中東・アフリカ地域委員会(共同委員長 笠原幸雄氏)/9月19日
笠原委員長(左)とメレス・エチオピア首相(右)
戦後をみても、セラシエ皇帝(当時)は、1956年と70年の2度訪日しており、また現在の天皇皇后両陛下も、皇太子時代にエチオピアを訪問されている。日本の企業も早くからエチオピアに注目し、投資してくれた。
しかし70年代前半、わが国では内戦が始まり、日本との関係は急速に冷え込んだ。内戦および治安の悪化と、当時の政府の国営化政策は、日本企業の投資とエチオピア経済の発展を20年間阻んでしまった。
民主共和国に生まれ変わったここ5年間に状況は大きく変わり、この不幸な時代は過去のものとなった。内戦は終結し、政治は安定しており、国民の多様性を許容する民主的な政治システムを構築した。異なる意見を持つ者が武力に訴える必要はなく、法的に平和裏に議論する土壌が醸成された。
また混乱するアフリカにあって、エチオピアだけが平和を享受することはなく、隣国のソマリア、スーダン、ルワンダ、ブルンディ各国の内戦やエリトリアとイエメン間の紛争等の解決にも協力している。

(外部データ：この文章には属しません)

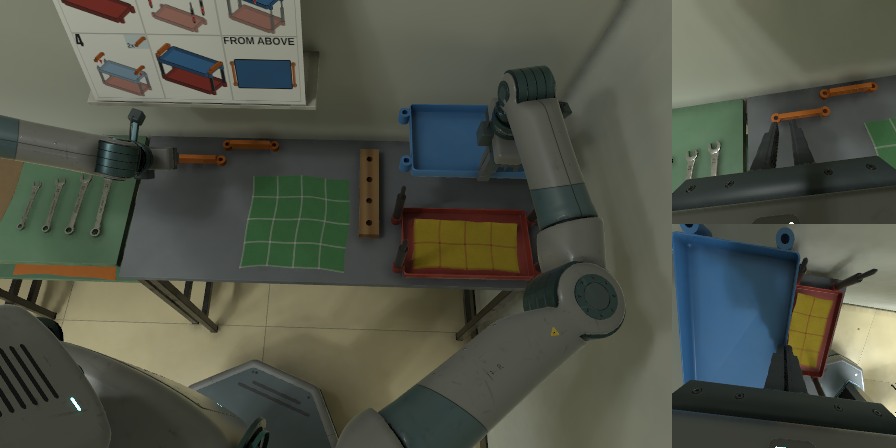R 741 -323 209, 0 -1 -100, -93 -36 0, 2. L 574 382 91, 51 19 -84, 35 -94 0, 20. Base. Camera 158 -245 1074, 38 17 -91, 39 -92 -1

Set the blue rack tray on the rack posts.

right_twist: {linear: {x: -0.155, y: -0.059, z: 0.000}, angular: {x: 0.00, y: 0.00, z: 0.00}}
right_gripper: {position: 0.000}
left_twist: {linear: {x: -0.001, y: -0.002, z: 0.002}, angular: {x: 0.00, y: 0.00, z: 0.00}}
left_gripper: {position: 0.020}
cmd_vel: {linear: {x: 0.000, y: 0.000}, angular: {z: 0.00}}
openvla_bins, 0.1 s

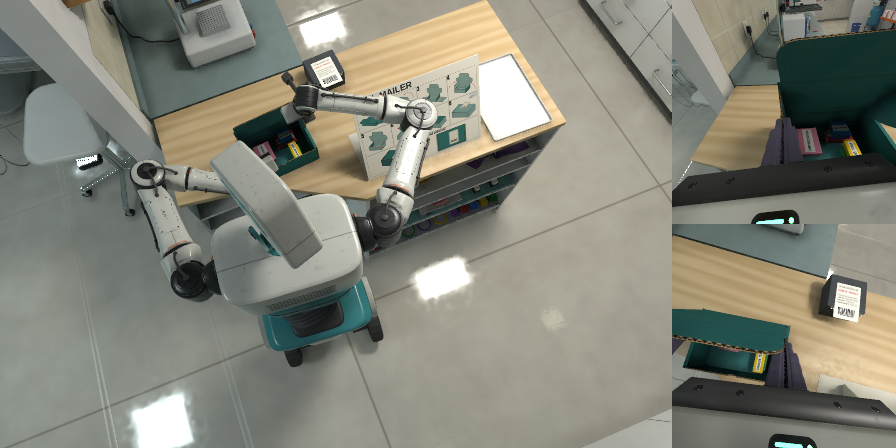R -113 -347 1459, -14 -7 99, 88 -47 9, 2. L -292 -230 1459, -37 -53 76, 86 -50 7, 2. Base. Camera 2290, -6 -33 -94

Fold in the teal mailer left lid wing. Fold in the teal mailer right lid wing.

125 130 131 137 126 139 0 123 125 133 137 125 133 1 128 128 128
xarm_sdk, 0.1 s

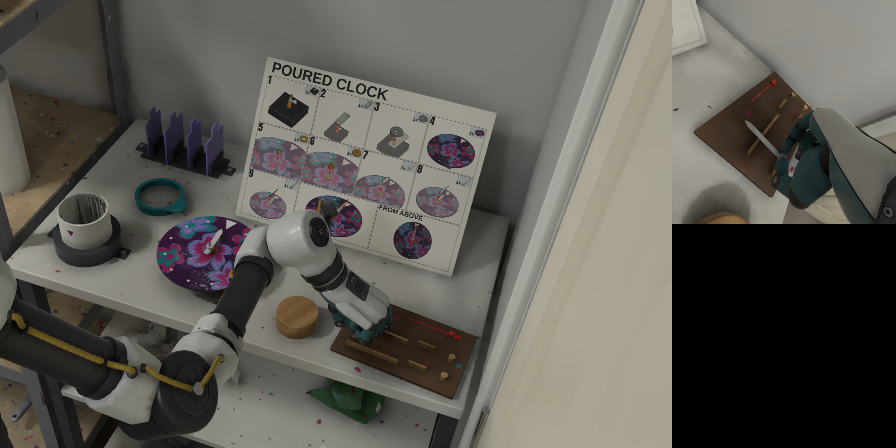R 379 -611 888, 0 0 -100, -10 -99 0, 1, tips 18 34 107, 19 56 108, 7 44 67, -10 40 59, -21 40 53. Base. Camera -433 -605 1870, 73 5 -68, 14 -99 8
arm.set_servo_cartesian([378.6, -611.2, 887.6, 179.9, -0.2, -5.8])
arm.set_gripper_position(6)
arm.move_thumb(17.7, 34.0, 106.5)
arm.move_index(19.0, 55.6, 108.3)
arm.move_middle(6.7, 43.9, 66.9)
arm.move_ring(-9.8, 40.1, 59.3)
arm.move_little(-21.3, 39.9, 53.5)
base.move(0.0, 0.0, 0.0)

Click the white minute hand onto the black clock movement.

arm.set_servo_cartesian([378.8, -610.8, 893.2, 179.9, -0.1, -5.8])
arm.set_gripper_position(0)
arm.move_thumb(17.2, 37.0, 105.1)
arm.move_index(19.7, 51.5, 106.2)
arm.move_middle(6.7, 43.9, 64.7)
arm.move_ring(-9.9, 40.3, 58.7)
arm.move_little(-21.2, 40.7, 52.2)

前政権が採用していた国営化政策も過去のものになった。現政権は、民間主導の経済開発こそが国に繁栄をもたらすものと確信している。ここ数年の間に、世銀・IMFの指導の下、多くの経済改革プログラムを導入しており、その結果、広範な経済の自由化が達成された。投資も為替管理も自由化され、利益送金も無制限に可能となった。国営企業の民営化も進めている。政府の役割は、インフラ整備および最低必要な法規制を行なうにとどめ、民間活力を最大限引き出したい。
外資の保証を明確にするため、エチオピアはMIGA(多国間投資保証機関)に加盟した。二国間の投資保証協定を締結する用意もある。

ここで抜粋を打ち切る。